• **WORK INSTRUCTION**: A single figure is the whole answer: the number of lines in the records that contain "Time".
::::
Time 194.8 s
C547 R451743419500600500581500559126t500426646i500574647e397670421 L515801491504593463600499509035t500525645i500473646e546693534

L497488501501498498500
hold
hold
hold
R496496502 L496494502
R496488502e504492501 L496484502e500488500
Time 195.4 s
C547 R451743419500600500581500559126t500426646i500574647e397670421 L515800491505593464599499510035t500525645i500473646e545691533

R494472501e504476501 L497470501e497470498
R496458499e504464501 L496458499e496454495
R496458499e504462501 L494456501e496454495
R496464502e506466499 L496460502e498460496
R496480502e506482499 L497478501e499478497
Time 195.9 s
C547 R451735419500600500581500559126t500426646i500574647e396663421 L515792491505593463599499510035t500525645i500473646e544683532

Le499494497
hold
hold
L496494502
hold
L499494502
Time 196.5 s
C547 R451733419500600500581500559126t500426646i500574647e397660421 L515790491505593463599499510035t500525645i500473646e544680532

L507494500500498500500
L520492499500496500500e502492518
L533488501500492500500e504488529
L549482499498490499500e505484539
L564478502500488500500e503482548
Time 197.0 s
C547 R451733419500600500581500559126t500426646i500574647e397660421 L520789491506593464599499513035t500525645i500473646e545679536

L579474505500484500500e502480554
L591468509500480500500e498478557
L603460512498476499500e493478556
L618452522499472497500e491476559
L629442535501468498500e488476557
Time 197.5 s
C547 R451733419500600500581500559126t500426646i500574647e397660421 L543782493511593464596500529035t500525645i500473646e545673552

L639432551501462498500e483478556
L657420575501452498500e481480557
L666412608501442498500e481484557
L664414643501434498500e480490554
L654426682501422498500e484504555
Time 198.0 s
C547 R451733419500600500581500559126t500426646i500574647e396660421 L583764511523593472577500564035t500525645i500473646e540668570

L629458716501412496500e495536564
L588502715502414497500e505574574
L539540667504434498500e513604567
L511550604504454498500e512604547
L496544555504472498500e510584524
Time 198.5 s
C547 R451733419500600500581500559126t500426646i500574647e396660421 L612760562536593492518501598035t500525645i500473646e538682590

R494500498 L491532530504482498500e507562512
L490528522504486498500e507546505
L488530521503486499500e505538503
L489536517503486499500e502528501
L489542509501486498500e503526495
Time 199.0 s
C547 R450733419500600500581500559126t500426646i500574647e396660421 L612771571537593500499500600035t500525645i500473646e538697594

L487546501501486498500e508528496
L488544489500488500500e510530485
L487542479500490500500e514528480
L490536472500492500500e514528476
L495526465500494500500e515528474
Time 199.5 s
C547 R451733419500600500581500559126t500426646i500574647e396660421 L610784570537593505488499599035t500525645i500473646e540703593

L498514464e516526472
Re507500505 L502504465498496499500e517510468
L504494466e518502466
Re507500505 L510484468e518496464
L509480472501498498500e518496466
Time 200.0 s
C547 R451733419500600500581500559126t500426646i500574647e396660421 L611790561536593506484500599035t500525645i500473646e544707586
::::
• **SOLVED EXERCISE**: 11